Many visually impaired children have only one functioning eye and thus have no binocular functions. Children with two functioning eyes may be binocular (i.e. use both eyes together to form a single image of the object = fusion of the two pictures), or they may use the eyes alternately, or may only be able to use one eye, the other eye being lazy. How the eyes are used can be important when deciding on the best choice of low vision devices. For example, a child who uses his/her eyes alternately may be able to have distance correction for one eye and a near correction for the other, rather than the more costly bifocal lenses.

Stereovision is one of the binocular functions. Since the development of stereovision requires quite good alignment of the eyes and good vision during the first year of life, most visually impaired children do not have stereovision. This is sometimes thought to mean that these children do not perceive a three dimensional world but it is a misunderstanding. Our experience of three dimensionality is based on a number of visual cues, for example the relative sizes of objects, shadows, apparent movement when moving oneself, and the way near objects partially cover more distant objects. Most normally sighted persons who do not have stereovision are unaware that there is something abnormal about their vision. Similarly, the problems that visually impaired children and adults may have in the experience of spatial relationships cannot be explained by the lack of stereovision. However, loss of stereovision, after it has developed, results in poor control of hand movements for weeks or months, until new techniques for hand-eye co-ordination have been learned.

Questions related to refraction and binocularity are new to a number of educators and therapists. In order to understand the function and limitations of function of the child it is essential to know the quality of vision of the child when using each of the glasses that (s)he has, the distance at which the glasses give the clearest image and whether the child uses one or both eyes.

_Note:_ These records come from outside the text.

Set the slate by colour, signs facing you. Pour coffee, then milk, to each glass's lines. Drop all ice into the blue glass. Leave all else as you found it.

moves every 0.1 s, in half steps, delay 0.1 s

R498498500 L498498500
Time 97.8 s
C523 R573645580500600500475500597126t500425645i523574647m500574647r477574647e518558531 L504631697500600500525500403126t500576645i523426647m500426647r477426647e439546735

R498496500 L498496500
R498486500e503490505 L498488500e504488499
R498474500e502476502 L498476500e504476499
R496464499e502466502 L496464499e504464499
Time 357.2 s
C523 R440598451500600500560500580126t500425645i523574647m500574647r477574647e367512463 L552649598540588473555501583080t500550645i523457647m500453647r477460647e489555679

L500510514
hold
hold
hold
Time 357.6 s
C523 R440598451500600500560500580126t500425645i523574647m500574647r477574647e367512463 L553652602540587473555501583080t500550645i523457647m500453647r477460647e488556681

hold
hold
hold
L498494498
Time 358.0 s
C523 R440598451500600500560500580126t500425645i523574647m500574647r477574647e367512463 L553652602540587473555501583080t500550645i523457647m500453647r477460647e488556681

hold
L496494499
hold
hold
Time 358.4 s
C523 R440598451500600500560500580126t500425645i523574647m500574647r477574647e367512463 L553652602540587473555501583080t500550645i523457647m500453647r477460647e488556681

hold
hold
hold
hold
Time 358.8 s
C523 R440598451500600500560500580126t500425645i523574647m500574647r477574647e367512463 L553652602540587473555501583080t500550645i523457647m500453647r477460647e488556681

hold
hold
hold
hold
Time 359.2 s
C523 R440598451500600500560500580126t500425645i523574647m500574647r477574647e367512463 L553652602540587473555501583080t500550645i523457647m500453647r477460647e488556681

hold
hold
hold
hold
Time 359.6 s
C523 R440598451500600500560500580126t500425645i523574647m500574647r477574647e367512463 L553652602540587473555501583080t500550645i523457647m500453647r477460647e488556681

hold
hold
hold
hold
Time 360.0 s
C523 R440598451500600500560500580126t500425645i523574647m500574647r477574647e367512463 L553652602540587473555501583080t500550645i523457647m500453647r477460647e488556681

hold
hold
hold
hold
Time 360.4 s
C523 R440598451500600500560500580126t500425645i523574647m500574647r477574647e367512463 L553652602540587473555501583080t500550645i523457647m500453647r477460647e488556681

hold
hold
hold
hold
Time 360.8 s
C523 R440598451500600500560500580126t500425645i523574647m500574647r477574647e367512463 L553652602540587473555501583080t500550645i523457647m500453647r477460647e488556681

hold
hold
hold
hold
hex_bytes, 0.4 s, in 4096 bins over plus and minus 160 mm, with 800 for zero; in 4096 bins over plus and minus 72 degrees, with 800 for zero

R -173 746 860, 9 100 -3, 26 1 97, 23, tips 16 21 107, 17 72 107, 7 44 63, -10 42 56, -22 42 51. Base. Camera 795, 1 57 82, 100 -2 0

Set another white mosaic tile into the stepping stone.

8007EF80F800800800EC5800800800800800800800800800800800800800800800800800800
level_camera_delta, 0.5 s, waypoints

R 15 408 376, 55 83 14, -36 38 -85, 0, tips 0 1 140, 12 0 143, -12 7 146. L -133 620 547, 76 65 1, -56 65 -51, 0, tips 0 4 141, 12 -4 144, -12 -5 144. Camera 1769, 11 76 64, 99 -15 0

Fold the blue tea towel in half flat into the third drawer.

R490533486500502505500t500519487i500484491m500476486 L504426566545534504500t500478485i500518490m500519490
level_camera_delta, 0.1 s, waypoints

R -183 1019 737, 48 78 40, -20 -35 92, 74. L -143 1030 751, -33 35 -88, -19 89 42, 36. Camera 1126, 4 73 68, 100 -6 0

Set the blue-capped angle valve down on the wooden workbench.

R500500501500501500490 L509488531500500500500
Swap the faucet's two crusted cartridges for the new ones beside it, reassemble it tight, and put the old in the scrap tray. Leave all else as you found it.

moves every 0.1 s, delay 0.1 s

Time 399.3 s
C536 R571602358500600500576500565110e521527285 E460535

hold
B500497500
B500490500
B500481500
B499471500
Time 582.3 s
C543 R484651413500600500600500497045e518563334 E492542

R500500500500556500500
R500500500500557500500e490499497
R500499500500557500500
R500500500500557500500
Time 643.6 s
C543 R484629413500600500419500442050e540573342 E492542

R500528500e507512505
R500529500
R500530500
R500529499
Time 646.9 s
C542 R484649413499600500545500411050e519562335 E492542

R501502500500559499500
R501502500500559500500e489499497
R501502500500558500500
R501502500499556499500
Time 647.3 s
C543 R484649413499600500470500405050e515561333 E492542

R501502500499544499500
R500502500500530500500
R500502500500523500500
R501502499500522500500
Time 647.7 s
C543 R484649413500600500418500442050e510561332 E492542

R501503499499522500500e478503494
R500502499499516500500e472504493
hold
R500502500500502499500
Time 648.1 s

All these details should be clearly explained by the child's ophthalmologist (if the child has been examined by an ophthalmologist) or by the specialist who has fitted the glasses.

If the educator or therapist has no help in measuring the refractive error of a child, large errors in the measurement are to be expected. This should not discourage them from trying again because even experienced refractionists may make sizeable errors when examining visually impaired children whose eyes may have unusual forms and whose fixation may be several degrees from the optical axis of the eye.

Similarly, assessment of binocular vision and which eye is favoured is often a difficult task. Simply covering the eyes in turn when the child reads may show which eye the child uses in reading or whether the two eyes are equally good for sustained near vision or distance tasks.